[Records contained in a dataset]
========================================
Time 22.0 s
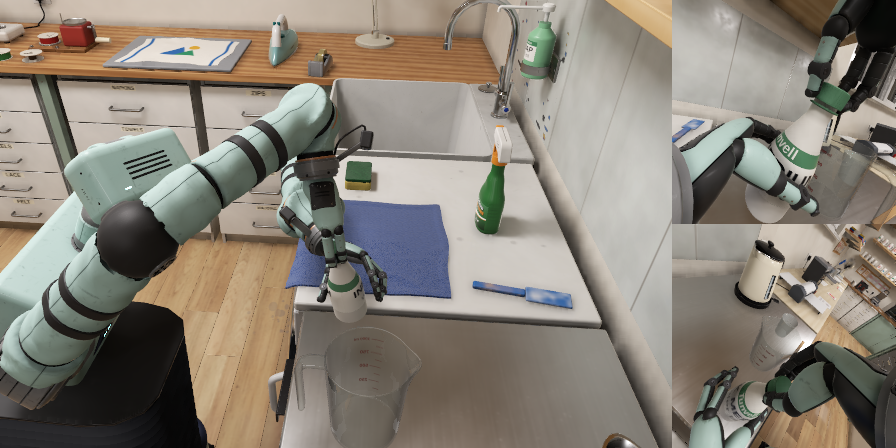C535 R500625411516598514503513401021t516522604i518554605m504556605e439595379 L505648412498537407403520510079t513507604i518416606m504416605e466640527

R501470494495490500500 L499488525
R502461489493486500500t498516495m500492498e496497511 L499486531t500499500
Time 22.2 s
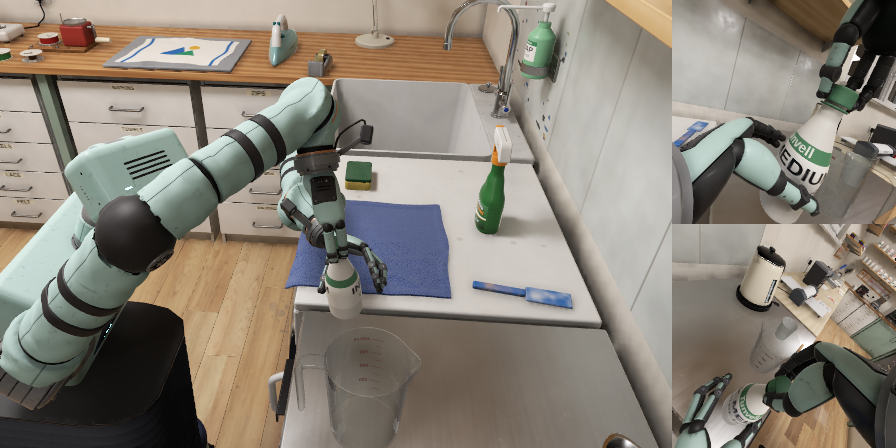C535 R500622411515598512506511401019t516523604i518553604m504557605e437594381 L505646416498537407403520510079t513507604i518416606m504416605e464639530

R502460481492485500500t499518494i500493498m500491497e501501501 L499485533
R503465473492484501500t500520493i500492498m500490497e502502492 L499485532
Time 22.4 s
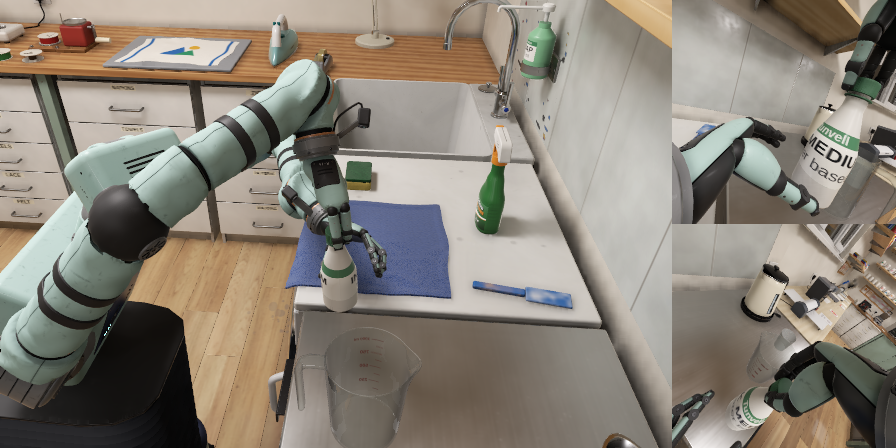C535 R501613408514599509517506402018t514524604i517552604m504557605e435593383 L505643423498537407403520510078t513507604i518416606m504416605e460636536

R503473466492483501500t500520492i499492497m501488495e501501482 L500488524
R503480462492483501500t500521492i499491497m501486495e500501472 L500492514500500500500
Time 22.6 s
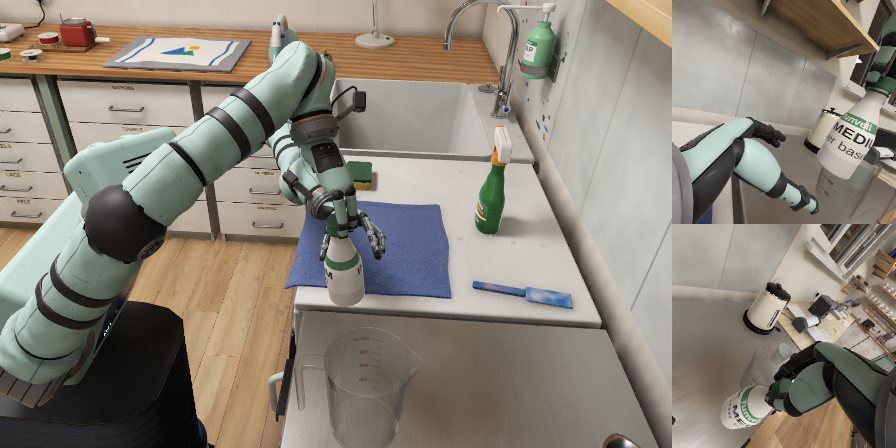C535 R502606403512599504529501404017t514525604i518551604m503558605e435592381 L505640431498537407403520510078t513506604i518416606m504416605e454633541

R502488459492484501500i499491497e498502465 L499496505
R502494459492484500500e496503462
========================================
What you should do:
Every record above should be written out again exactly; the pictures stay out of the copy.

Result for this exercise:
Time 22.0 s
C535 R500625411516598514503513401021t516522604i518554605m504556605e439595379 L505648412498537407403520510079t513507604i518416606m504416605e466640527

R501470494495490500500 L499488525
R502461489493486500500t498516495m500492498e496497511 L499486531t500499500
Time 22.2 s
C535 R500622411515598512506511401019t516523604i518553604m504557605e437594381 L505646416498537407403520510079t513507604i518416606m504416605e464639530

R502460481492485500500t499518494i500493498m500491497e501501501 L499485533
R503465473492484501500t500520493i500492498m500490497e502502492 L499485532
Time 22.4 s
C535 R501613408514599509517506402018t514524604i517552604m504557605e435593383 L505643423498537407403520510078t513507604i518416606m504416605e460636536

R503473466492483501500t500520492i499492497m501488495e501501482 L500488524
R503480462492483501500t500521492i499491497m501486495e500501472 L500492514500500500500
Time 22.6 s
C535 R502606403512599504529501404017t514525604i518551604m503558605e435592381 L505640431498537407403520510078t513506604i518416606m504416605e454633541

R502488459492484501500i499491497e498502465 L499496505
R502494459492484500500e496503462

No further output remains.